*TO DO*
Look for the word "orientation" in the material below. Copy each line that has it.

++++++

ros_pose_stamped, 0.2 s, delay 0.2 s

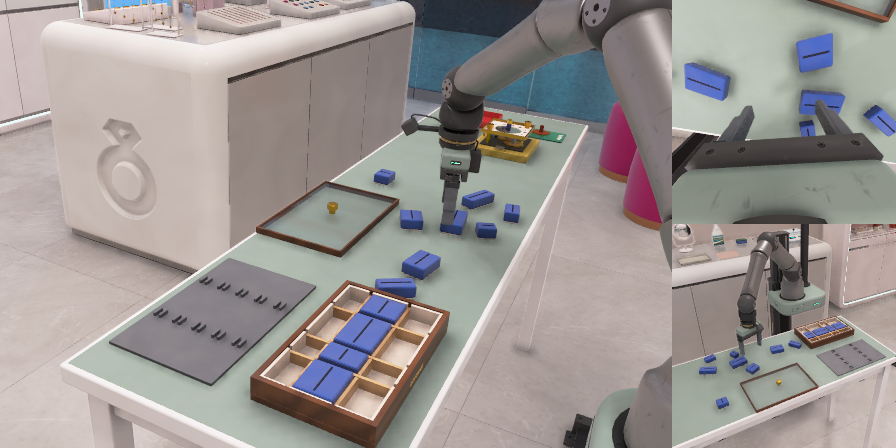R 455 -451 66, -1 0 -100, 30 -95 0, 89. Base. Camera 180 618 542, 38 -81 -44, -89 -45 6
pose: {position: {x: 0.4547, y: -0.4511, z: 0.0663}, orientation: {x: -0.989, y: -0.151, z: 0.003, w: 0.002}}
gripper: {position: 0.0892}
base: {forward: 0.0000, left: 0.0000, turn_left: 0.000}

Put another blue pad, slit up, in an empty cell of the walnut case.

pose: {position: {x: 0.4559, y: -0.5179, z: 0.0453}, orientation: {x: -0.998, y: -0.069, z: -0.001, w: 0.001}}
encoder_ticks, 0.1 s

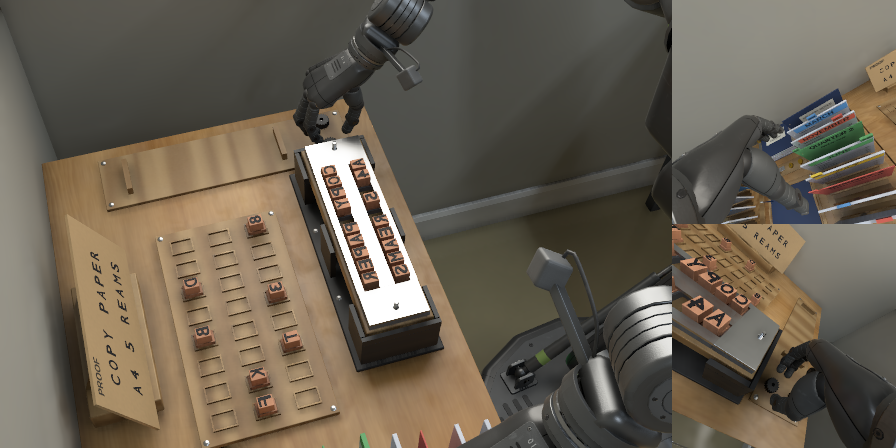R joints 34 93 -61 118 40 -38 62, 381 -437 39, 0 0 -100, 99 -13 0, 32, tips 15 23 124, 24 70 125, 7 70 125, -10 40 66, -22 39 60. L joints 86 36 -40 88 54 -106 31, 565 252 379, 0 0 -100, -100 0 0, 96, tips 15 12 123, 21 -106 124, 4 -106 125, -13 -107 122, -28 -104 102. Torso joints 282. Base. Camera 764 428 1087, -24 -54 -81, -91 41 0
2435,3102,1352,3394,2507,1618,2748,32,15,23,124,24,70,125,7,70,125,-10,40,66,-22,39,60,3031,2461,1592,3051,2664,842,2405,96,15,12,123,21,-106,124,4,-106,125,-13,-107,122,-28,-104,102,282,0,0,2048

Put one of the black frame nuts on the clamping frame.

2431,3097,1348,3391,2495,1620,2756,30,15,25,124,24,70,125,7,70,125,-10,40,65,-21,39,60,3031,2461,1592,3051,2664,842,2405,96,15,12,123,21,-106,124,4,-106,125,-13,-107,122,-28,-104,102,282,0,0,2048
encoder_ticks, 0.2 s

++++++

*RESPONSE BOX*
pose: {position: {x: 0.4547, y: -0.4511, z: 0.0663}, orientation: {x: -0.989, y: -0.151, z: 0.003, w: 0.002}}
pose: {position: {x: 0.4559, y: -0.5179, z: 0.0453}, orientation: {x: -0.998, y: -0.069, z: -0.001, w: 0.001}}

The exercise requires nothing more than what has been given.